I’m not really a fan of Valentine’s Day. Not even of Dragobete—our very own Romanian love celebration, kind of like Valentine’s Day with a sheepskin coat and some folklore sprinkled on top.
To be honest, I completely forgot about both last year. Facebook, that little memory snitch, reminded me this morning what I was doing exactly one year ago: flying to Birmingham. As it turns out, it was Dragobete! “Dragobete kisses girls,” they say. Yeah, well… Dragobete clearly skipped gate B12 at the airport.

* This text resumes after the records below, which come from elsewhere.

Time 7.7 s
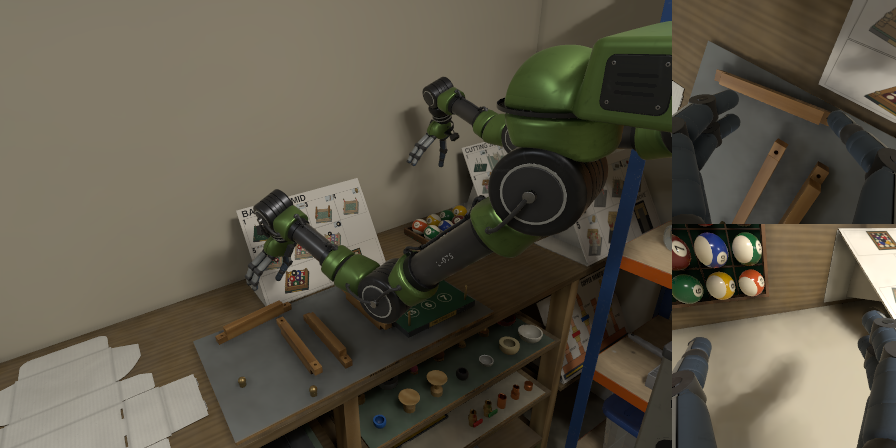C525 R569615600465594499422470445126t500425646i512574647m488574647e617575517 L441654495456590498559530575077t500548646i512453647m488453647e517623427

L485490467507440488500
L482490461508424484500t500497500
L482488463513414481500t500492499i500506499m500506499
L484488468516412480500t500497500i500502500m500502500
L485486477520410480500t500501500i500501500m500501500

I have to admit, all my teenage (and slightly post-teenage) attempts to properly celebrate either Valentine’s or Dragobete ended in… let’s call them romantic trainwrecks. A rose here, a broken heart there, maybe a dramatic poem written under emotional duress. You get the picture.
Over time, I’ve noticed a pattern: women seem to celebrate love based on their relationship status of the year. If she’s in love, expect your newsfeed to drown in a sea of heart emojis, kissing selfies, and “forever with my soulmate” captions. But if she’s single? Oh boy. You’ll hear about how Valentine’s Day is a capitalist scam created by card companies and how love should be celebrated every day, not just on February 14th.

This year, the only Valentine-themed messages I got from my friends were memes along the lines of:
“Surprise your girlfriend this Valentine’s Day: introduce her to your wife!”
Subtle? No. Accurate commentary on modern romance fatigue? Very.
In today’s intergalactic society, we seem to have special days for absolutely everything: Love Day, Book Day, Mother Language Day, Sleep Day, Day’s Day, Night’s Day… If we forget to appreciate something during the other 364 days of the year, we slap a hashtag on the 365th and call it a celebration.
Even my daughter, poor thing, came home from school on Valentine’s Day looking crushed. No card, no chocolate, no sparkly pencil from any boy in her class—while her classmates were unwrapping little heart-shaped trinkets like it was a mini-wedding registry. Apparently, not having a boyfriend on Valentine’s Day is now a medical emergency, one that requires intensive emotional support and at least three glittery motivational quotes.
And while the legend of Dragobete—son of the wise old Baba Dochia—is undeniably beautiful, the idyllic tradition doesn’t quite translate into our modern-day Tinderverse.
Back in the day, villages would light fires on the hills, and boys and girls would gather, chat, and flirt. At noon, the girls would run back to the village, chased by the boys. If a boy managed to catch the girl he fancied, she’d kiss him in front of everyone. That kiss wasn’t just a kiss—it was a promise. A public pre-engagement.
Now? A boy and a girl can kiss a thousand times, and the only promise is maybe a Netflix password.
Don’t get me wrong—I’m not anti-romance. A thoughtful bouquet is always lovely. A sincere “I love you” still melts the ice around my heart. But these two love feasts (especially the one we imported with stars and stripes) have become more of a business than a blessing. I’d rather have one wildflower and a genuine smile than 15 imported roses and a hollow gesture. Just like that Romanian songwriter once said: “Where there’s no love, there’s nothing.”
So I’ll leave the red balloons and heart-shaped keychains to the enthusiasts and wait patiently for Babele and Mucenici—our uniquely Romanian traditions that involve mystery, weather predictions, and delicious food. You can read about them here.
Until then, be careful out there—rumor has it Dragobete’s still on the loose… and he’s kissing everyone.